The present invention is the basis with the nonlexicalized parser; Semantic information is incorporated wherein; Utilize semantic information to help syntactic analysis to carry out disambiguation, the parser performance is obviously promoted, and can obtain the semantic information of part speech through the parser of this fusion semantic information.

Claims

1. a Chinese syntactic analysis and a coding/decoding method that combines semantic information the steps include:

1), obtains by the index of speech to semantic type according to knowing that the hyponymy of netting extracts the semantic classes of the different levels of speech;

2) inquire about semantic type that obtains this speech with the speech in the syntax tree as key-value pair knowledge net, and semantic type is added on the preparatory terminal symbol layer of syntax tree;

3) with step 2) syntax tree after handling is as training data, adopts nonlexicalized syntactic analysis model to carry out syntax training, wherein adopts the mode of division automatically, merging to carry out refinement for non-preparatory terminal symbol, obtains grammatical model;

4) utilize the grammatical model after step 3) is trained that sentence to be analyzed is decoded.

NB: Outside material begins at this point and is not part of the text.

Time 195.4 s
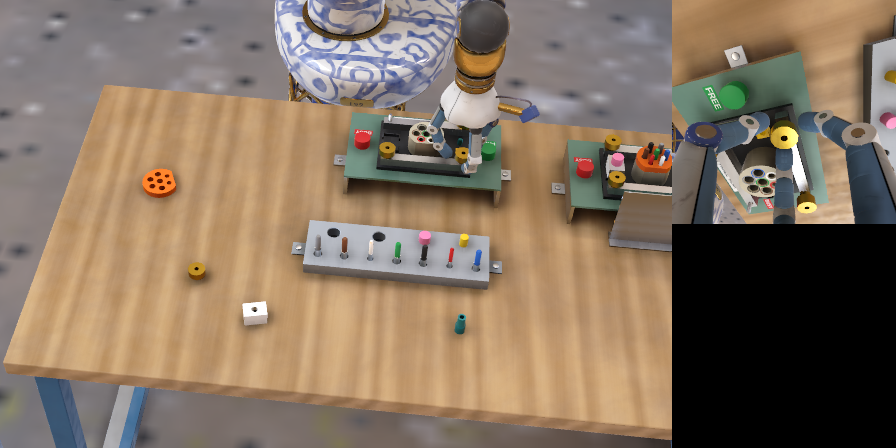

2. the method for claim 1 is characterized in that comprising part of speech information in institute's predicate.

3. method as claimed in claim 2 is characterized in that with speech and part of speech being that key-value pair knowledge net is inquired about semantic type that obtains this speech.

4. like claim 1 or 3 described methods, it is characterized in that same one deck of knowing net is inquired about for semantic type, semantic type that all speech inquiries are obtained is in same one deck in knowing net.

5. the method for claim 1 is characterized in that if there are a plurality of different semantics classes in word, then chooses first the semantic type semantic class as this speech in a plurality of semantemes, or adopts the mode of artificial mark based on context to select.